Inuyasha miró al youkai frente a él, había inmovilizado a Kikio, y no parecía tener ninguna motivación para atacarlos a ellos, pero el estruendo que había oído acercarse, y que se había hecho insoportable mientras más se acercaba, parecía provenir de él. Ese youkai era peligroso, no solo por tener habilidades desconocidas, sino porque su postura revelaba que estaba acostumbrado a luchar. Y si se llevaba a cabo un enfrentamiento el perdería.
─No voy a hacerles nada─ habló por fin el youkai─ solo me desvié porque sentí una presencia algo extraña.
La explicación le pareció rara a Inuyasha.
─Parece provenir de esta mujer, me preguntó porque se parece tanto a la de hime-sama.
Un movimiento rápido y Kikio cayó sin sentido al suelo.

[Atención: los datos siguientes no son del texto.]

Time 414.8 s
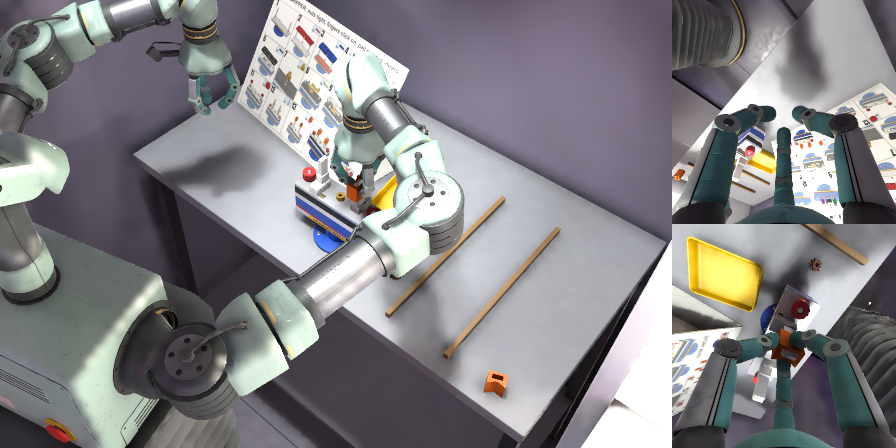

─Bueno, realmente da igual, tengo que alcanzar a Hime-sama y a Kazumi─ Deika comenzó a caminar, alejándose para volver e retomar su carrera.
─ ¿Vas al palacio de Naraku?─ la pregunta lo hizo detenerse
─Si, parece ser que tú también. A la velocidad máxima que tiene un hanyou te tomaría por lo menos un par de horas llegar hasta allá. ¿Acaso quieres que los lleve? No lo aconsejó, tu amiga se ve demasiado… inconsciente
─ ¡Cierra la boca!
Deika soltó una risita y se alejó.
─Si─ soltó el hanyou
Se detuvo y volteó confundido
─Si quiero que nos lleves, tenemos asuntos pendientes con Naraku
Deika soltó un suspiró
─Escuchaste el ruido que produzco al moverme, ¿realmente crees que sus cuerpos podrían resistirlo?, serían destrozados.
El hanyou frunció el ceño y lo miró enfadado.
─Bueno, supongo que solo tendré que ir más lento
Naraku soltó una risa oscura y miró el espejo que sostenía Cana, las cosas de verdad se iban a poner interesantes.
Hakudoshi lo miró interrogativamente y desvió la mirada hacia la niña inconsciente que se encontraba en brazos del chico que estaba en un rincón de la habitación. Que la niña siguiese viva le parecía sorprendente. Sonrió para si mismo, realmente las cosas se iban a poner interesantes.
Y este es el final del capítulo, nuevamente disculpas por dejar tanto tiempo esto flotando por ahí, espero que el capítulo les haya gustado, y si quieren dejarme un review son muy bien recibidos.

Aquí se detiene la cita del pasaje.